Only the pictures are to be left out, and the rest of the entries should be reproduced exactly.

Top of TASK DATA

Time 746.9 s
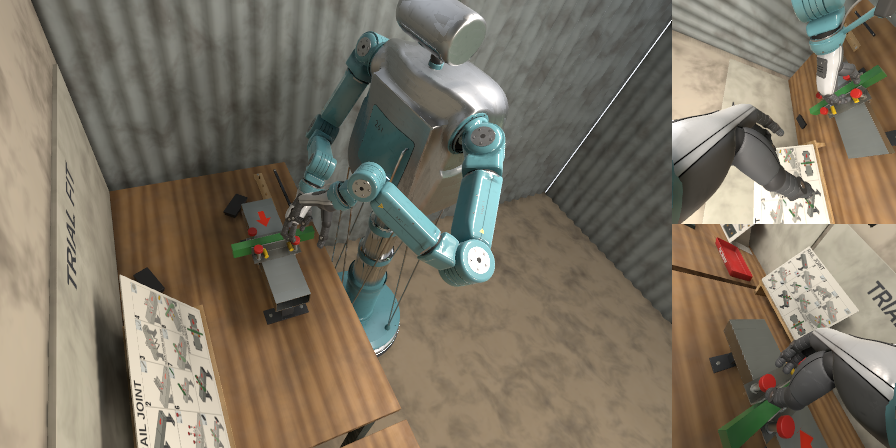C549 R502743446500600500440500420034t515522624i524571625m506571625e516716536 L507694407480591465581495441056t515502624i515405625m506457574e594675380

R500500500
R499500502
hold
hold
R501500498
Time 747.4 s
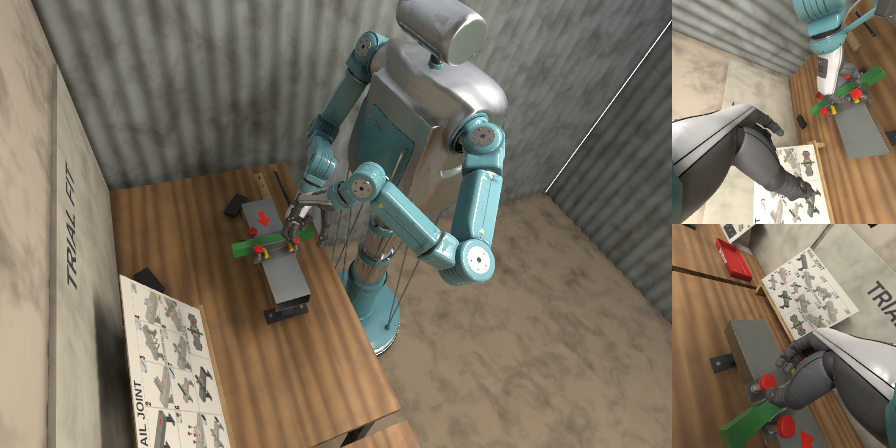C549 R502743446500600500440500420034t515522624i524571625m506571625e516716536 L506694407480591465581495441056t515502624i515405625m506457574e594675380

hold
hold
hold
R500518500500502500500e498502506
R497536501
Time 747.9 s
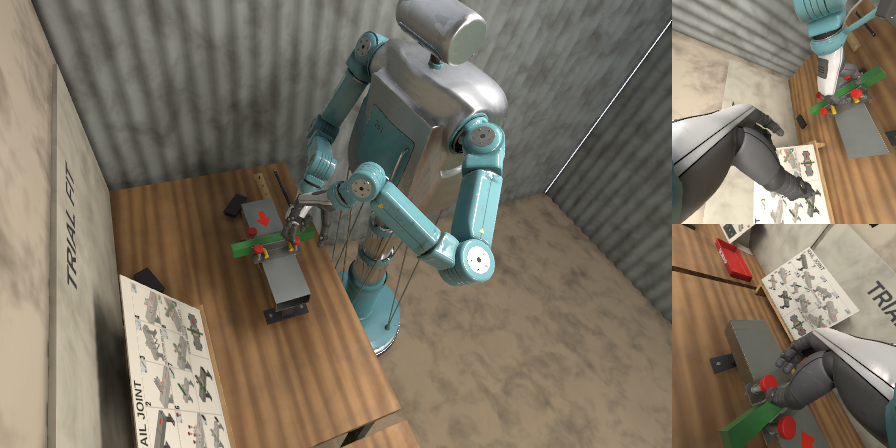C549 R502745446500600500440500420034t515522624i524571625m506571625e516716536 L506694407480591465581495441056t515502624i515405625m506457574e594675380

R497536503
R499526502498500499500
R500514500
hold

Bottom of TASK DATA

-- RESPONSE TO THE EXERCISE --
Time 746.9 s
C549 R502743446500600500440500420034t515522624i524571625m506571625e516716536 L507694407480591465581495441056t515502624i515405625m506457574e594675380

R500500500
R499500502
hold
hold
R501500498
Time 747.4 s
C549 R502743446500600500440500420034t515522624i524571625m506571625e516716536 L506694407480591465581495441056t515502624i515405625m506457574e594675380

hold
hold
hold
R500518500500502500500e498502506
R497536501
Time 747.9 s
C549 R502745446500600500440500420034t515522624i524571625m506571625e516716536 L506694407480591465581495441056t515502624i515405625m506457574e594675380

R497536503
R499526502498500499500
R500514500
hold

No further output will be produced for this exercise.